Maya Pellegrini

Personal information
- Date of birth: 14 November 2002 (age 22)
- Place of birth: Littleton, Colorado, U.S.
- Position(s): Forward

Team information
- Current team: Molfetta (futsal)

Youth career
- 2016–2018: Colorado Rush
- 2018–2020: Colorado Rapids
- 2019–2021: Colorado Academy

College career
- Years: Team / Apps / (Gls)
- 2021: Portland Pilots
- 2022–2023: Western Carolina Catamounts

Senior career*
- Years: Team / Apps / (Gls)
- 2023: Universidad Católica [es]
- 2024: Santiago Morning
- 2025–: Molfetta (futsal)

International career^{‡}
- 2018: Chile U20

= Maya Pellegrini =

Chilean footballer (born 2002)

Maya Pellegrini (born 14 November 2002) is a footballer and futsal player who plays as a forward for Femminile Molfetta in the Italian Serie A (futsal). Born in the United States, she represents Chile internationally.

==Club career==
Born in Littleton, Colorado, United States, as a youth player, Pellegrini was with both Colorado Rush and Colorado Rapids as well as with the Colorado Academy's soccer team from 2019 to 2021.
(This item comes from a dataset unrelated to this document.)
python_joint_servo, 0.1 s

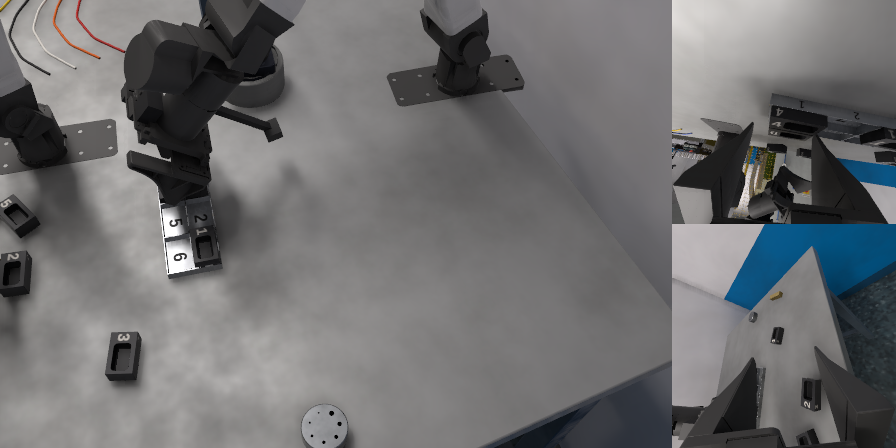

At college level, she played for Portland Pilots in 2021 and Western Carolina Catamounts in 2022–23 in the NCAA Division I.

In August 2023, she moved to Chile and signed with the Universidad Católica women's team in the top division. The next season, she switched to Santiago Morning.

In 2025, Pellegrini moved to Italy and signed with Femminile Molfetta in the Serie A (futsal).

==International career==
In 2018, she was part of the Chile national under-20 team.

After a training microcycle with the Chile senior team in June 2023, she received her first call-up, being a substitute player in the 4–0 loss against Brazil on 2 July.

==Personal life==
Born in the United States, her parents are Ivonne and Gino Pellegrini, both Chileans.

She got a bachelor's degree in mechanical engineering at University of Portland.